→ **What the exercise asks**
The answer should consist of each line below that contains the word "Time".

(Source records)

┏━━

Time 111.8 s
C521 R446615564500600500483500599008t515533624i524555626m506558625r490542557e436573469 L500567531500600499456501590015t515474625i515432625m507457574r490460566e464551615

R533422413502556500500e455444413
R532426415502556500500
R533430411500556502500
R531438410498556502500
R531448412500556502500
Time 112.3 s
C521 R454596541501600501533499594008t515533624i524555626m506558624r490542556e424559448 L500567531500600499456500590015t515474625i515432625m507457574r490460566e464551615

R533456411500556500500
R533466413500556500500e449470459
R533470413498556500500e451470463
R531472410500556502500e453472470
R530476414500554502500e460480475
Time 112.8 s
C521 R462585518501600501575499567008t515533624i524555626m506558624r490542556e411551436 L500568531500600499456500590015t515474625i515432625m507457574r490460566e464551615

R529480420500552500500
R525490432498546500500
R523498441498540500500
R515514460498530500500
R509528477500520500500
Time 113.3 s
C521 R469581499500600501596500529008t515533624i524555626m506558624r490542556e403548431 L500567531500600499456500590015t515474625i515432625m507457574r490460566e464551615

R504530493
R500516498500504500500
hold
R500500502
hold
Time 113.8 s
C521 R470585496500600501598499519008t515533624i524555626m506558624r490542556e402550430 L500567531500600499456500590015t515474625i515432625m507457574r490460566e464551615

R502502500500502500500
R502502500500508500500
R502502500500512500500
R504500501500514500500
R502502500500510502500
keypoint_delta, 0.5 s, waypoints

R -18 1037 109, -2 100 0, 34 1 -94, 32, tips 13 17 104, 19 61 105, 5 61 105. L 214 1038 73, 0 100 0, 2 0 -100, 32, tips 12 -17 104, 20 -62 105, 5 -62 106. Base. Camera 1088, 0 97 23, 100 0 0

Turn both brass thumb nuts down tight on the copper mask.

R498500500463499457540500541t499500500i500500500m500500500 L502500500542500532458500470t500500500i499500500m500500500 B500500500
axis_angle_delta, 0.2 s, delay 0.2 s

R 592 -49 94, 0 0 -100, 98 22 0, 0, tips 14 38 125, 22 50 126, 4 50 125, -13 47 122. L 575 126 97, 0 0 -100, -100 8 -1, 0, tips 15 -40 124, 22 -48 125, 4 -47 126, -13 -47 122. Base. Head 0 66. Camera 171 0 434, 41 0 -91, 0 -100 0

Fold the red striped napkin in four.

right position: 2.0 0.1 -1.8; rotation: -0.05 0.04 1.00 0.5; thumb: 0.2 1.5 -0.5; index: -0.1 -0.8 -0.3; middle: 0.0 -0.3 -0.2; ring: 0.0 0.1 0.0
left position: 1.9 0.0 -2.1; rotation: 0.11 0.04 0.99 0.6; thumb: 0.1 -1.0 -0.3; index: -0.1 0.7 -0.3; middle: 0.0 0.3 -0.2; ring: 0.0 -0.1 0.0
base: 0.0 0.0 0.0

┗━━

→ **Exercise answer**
Time 111.8 s
Time 112.3 s
Time 112.8 s
Time 113.3 s
Time 113.8 s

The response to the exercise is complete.